By adding the compound (I), the viscoelastic properties of the resulting vulcanized rubber can be further improved.

<Second step>
In the second step, the other component of the group consisting of stearic acid and zinc oxide, the kneaded product obtained in the first step, the sulfur component and the vulcanization accelerator are kneaded.
The second step is preferably a step of simultaneously kneading the kneaded product obtained in the first step with the other component of the group consisting of stearic acid and zinc oxide, a sulfur component and a vulcanization accelerator. .
The second step is preferably performed at 50 to 100 ° C, more preferably 60 to 90 ° C.
The second step is preferably performed for 1 to 10 minutes, more preferably 2 to 8 minutes.
<Sulfur component>
Examples of the sulfur component include powdered sulfur, precipitated sulfur, colloidal sulfur, insoluble sulfur, and highly dispersible sulfur. Usually, powdered sulfur is preferred, and insoluble sulfur is preferred when used for tire members having a large amount of sulfur such as belt members.
The amount of the sulfur component used is preferably 0.1 to 10 parts by weight, more preferably 0.3 to 3 parts by weight per 100 parts by weight of the rubber component.
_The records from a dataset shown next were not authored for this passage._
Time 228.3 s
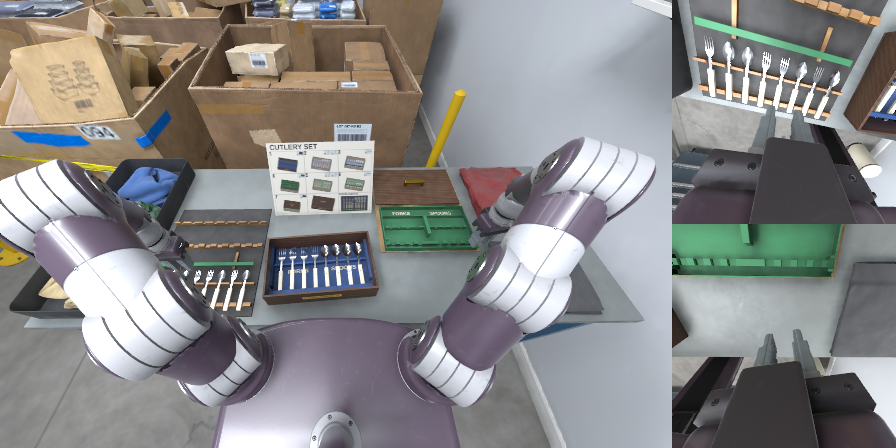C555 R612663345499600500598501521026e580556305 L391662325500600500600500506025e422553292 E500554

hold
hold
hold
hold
<Vulcanization accelerator>
Examples of vulcanization accelerators include thiazole-based vulcanization accelerators and sulfur compounds described on pages 412 to 413 of Rubber Industry Handbook <Fourth Edition> (issued by the Japan Rubber Association on January 20, 1994). Examples thereof include phenamide vulcanization accelerators and guanidine vulcanization accelerators.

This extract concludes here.